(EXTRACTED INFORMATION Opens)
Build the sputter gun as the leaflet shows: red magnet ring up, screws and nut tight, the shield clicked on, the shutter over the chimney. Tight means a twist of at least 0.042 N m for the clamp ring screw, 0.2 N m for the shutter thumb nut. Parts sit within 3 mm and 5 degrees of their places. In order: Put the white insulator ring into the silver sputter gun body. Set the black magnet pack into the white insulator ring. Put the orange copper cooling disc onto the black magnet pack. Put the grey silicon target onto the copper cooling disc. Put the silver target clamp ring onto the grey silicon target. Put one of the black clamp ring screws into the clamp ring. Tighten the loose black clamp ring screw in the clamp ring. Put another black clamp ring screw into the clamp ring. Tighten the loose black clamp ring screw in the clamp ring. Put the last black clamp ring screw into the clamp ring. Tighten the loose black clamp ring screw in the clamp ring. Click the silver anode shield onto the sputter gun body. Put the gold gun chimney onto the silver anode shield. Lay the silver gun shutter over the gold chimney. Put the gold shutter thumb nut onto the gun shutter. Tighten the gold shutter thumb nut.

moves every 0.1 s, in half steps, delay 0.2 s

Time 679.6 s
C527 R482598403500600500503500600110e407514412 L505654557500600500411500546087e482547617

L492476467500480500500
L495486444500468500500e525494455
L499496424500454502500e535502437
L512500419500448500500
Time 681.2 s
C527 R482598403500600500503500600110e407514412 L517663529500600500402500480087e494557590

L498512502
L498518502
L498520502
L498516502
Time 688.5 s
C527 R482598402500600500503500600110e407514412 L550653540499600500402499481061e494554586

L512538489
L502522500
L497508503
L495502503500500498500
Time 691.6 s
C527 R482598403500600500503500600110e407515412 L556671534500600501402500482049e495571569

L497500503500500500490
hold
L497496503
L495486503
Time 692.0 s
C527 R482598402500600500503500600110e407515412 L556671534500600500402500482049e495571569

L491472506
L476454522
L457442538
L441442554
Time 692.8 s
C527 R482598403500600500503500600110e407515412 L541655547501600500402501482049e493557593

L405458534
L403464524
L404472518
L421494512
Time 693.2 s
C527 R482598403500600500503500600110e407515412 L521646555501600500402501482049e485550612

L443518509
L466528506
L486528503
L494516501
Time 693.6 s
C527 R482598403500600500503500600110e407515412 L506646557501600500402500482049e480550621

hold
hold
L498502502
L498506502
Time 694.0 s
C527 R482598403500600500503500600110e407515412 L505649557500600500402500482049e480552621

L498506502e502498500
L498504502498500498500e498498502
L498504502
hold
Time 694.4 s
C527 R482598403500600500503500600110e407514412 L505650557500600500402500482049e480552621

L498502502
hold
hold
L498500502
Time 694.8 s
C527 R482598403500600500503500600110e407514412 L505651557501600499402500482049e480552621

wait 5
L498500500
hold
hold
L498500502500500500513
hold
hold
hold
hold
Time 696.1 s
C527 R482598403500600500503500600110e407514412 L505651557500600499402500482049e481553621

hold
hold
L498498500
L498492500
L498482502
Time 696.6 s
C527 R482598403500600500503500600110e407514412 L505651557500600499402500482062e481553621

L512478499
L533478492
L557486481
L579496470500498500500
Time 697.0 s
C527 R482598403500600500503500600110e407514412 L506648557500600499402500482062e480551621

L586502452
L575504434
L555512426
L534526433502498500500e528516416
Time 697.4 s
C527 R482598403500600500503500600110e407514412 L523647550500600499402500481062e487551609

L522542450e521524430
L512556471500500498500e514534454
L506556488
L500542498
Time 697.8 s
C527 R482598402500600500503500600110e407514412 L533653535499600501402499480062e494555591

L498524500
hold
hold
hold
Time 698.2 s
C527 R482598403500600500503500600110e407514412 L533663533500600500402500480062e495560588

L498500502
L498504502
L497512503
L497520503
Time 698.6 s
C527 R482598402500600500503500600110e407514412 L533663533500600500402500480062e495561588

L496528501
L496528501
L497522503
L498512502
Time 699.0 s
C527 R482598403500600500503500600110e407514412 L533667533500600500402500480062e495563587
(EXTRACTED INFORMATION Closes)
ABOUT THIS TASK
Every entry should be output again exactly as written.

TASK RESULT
Build the sputter gun as the leaflet shows: red magnet ring up, screws and nut tight, the shield clicked on, the shutter over the chimney. Tight means a twist of at least 0.042 N m for the clamp ring screw, 0.2 N m for the shutter thumb nut. Parts sit within 3 mm and 5 degrees of their places. In order: Put the white insulator ring into the silver sputter gun body. Set the black magnet pack into the white insulator ring. Put the orange copper cooling disc onto the black magnet pack. Put the grey silicon target onto the copper cooling disc. Put the silver target clamp ring onto the grey silicon target. Put one of the black clamp ring screws into the clamp ring. Tighten the loose black clamp ring screw in the clamp ring. Put another black clamp ring screw into the clamp ring. Tighten the loose black clamp ring screw in the clamp ring. Put the last black clamp ring screw into the clamp ring. Tighten the loose black clamp ring screw in the clamp ring. Click the silver anode shield onto the sputter gun body. Put the gold gun chimney onto the silver anode shield. Lay the silver gun shutter over the gold chimney. Put the gold shutter thumb nut onto the gun shutter. Tighten the gold shutter thumb nut.

moves every 0.1 s, in half steps, delay 0.2 s

Time 679.6 s
C527 R482598403500600500503500600110e407514412 L505654557500600500411500546087e482547617

L492476467500480500500
L495486444500468500500e525494455
L499496424500454502500e535502437
L512500419500448500500
Time 681.2 s
C527 R482598403500600500503500600110e407514412 L517663529500600500402500480087e494557590

L498512502
L498518502
L498520502
L498516502
Time 688.5 s
C527 R482598402500600500503500600110e407514412 L550653540499600500402499481061e494554586

L512538489
L502522500
L497508503
L495502503500500498500
Time 691.6 s
C527 R482598403500600500503500600110e407515412 L556671534500600501402500482049e495571569

L497500503500500500490
hold
L497496503
L495486503
Time 692.0 s
C527 R482598402500600500503500600110e407515412 L556671534500600500402500482049e495571569

L491472506
L476454522
L457442538
L441442554
Time 692.8 s
C527 R482598403500600500503500600110e407515412 L541655547501600500402501482049e493557593

L405458534
L403464524
L404472518
L421494512
Time 693.2 s
C527 R482598403500600500503500600110e407515412 L521646555501600500402501482049e485550612

L443518509
L466528506
L486528503
L494516501
Time 693.6 s
C527 R482598403500600500503500600110e407515412 L506646557501600500402500482049e480550621

hold
hold
L498502502
L498506502
Time 694.0 s
C527 R482598403500600500503500600110e407515412 L505649557500600500402500482049e480552621

L498506502e502498500
L498504502498500498500e498498502
L498504502
hold
Time 694.4 s
C527 R482598403500600500503500600110e407514412 L505650557500600500402500482049e480552621

L498502502
hold
hold
L498500502
Time 694.8 s
C527 R482598403500600500503500600110e407514412 L505651557501600499402500482049e480552621

wait 5
L498500500
hold
hold
L498500502500500500513
hold
hold
hold
hold
Time 696.1 s
C527 R482598403500600500503500600110e407514412 L505651557500600499402500482049e481553621

hold
hold
L498498500
L498492500
L498482502
Time 696.6 s
C527 R482598403500600500503500600110e407514412 L505651557500600499402500482062e481553621

L512478499
L533478492
L557486481
L579496470500498500500
Time 697.0 s
C527 R482598403500600500503500600110e407514412 L506648557500600499402500482062e480551621

L586502452
L575504434
L555512426
L534526433502498500500e528516416
Time 697.4 s
C527 R482598403500600500503500600110e407514412 L523647550500600499402500481062e487551609

L522542450e521524430
L512556471500500498500e514534454
L506556488
L500542498
Time 697.8 s
C527 R482598402500600500503500600110e407514412 L533653535499600501402499480062e494555591

L498524500
hold
hold
hold
Time 698.2 s
C527 R482598403500600500503500600110e407514412 L533663533500600500402500480062e495560588

L498500502
L498504502
L497512503
L497520503
Time 698.6 s
C527 R482598402500600500503500600110e407514412 L533663533500600500402500480062e495561588

L496528501
L496528501
L497522503
L498512502
Time 699.0 s
C527 R482598403500600500503500600110e407514412 L533667533500600500402500480062e495563587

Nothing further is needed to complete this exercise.